Victoria Alonso

Source: Marvel Studios

Victoria Alonso

The 2021 Annecy Festival’s Women In Animation World Summit began on Monday (June 14) with a fireside chat with Marvel Studios’ executive vice president of production Victoria Alonso.

Appearing via video link to introduce Marvel’s first foray into animation, Disney+ series What If…?, Alonso also used her time in conversation with Women In Animation secretary Julie Crommett to speak about the power of diversity in front of and behind the camera.

Buenos Aires-born Alonso, who began working in visual effects for Digital Domain among others, joined Marvel Studios 15 years ago and is executive producer on the Disney-owned company’s feature films and streaming content. Her remit now includes the company’s expansion into animation, with What If…? the first of many for the Marvel Cinematic Universe.

“Often we have been accused that our movies are photorealistic animation because a lot of our characters, a lot of our environments, a lot of what’s happening in our final battles are full-on digital, so we’re not strangers to animation proper,” said Alonso. 

As with visual effects, Marvel plans to work with animation companies around the globe. “I truly believe that part of having a more cohesive storytelling voice is when you gather people from all over the world and animation gives you that,” she said. “We’ve been doing it with visual effects forever, but this is a chance to work with different people in different places.”

On the topic of representation and inclusion, in front and behind the camera, Alonso stated that both had long been part of the company’s philosophy. “Inclusion, diversity and gender parity all go hand-in-hand with showing the world as is,” she said. “There are about 6,000 characters in the Marvel library we have access to, so if this goes right, we will be telling these stories for generations to come.

“The only reason [Marvel] has this level of success, consistently, is because our audience is global, and you can’t have a global audience and not somehow start to represent it,” Alonso continued. “So, for us, it was important that we have that. For the longest time we were told a woman-led film will never open. They told us that Black Panther was never going open, that nobody wanted a completely black cast – and that made $1.3bn.

“You can look at it from the social point of view, the cultural point of view, but this is a business. From the fiscal point of view, you are leaving money at the table by not representing – 51% of our audience is female, 28% of our audience is Hispanic.

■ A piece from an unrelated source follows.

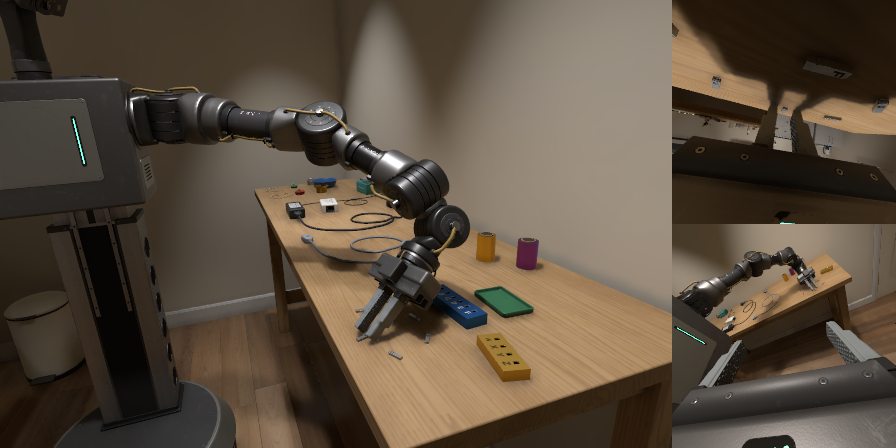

If we don’t represent the people that watch what we make, eventually they’ll go elsewhere because somebody else will figure it out, ‘There’s money to be made there.’”

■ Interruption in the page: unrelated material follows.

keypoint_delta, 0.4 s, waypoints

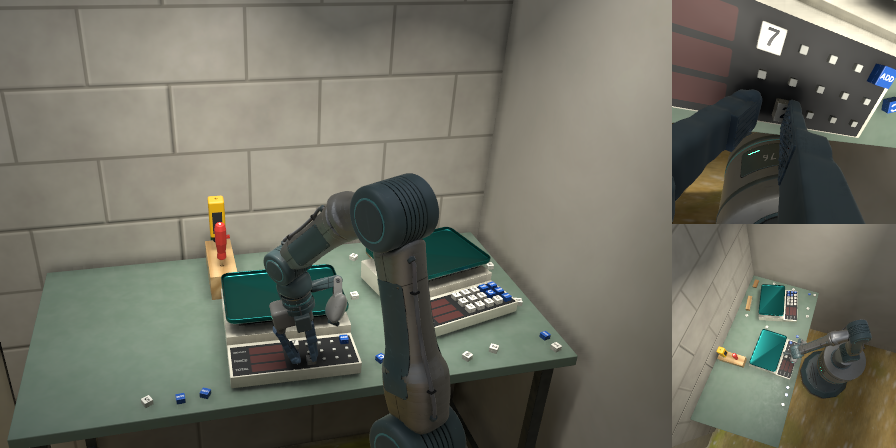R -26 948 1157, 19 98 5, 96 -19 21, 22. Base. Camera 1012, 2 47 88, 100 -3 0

Growing up, Alonso said her exposure to the power of diversity came from the United Colours of Benetton advertising campaigns in the 1990s, which featured people from all over the world, and she has been a champion for underrepresented voices throughout her career even when it was “uncomfortable to do so”.

“When I walk into a room, I do a head count of how many women are in the room. And if there are only three women in the room and 17 men, I usually make this comment: ‘There’s a lot of men here today,’” she revealed. “It is calling out what it is.”

By the same token, Alonso doesn’t want to walk into a roomful of women either. “I believe the balance is good – the male, the female, and the other,” she noted. “All of that is good for us.”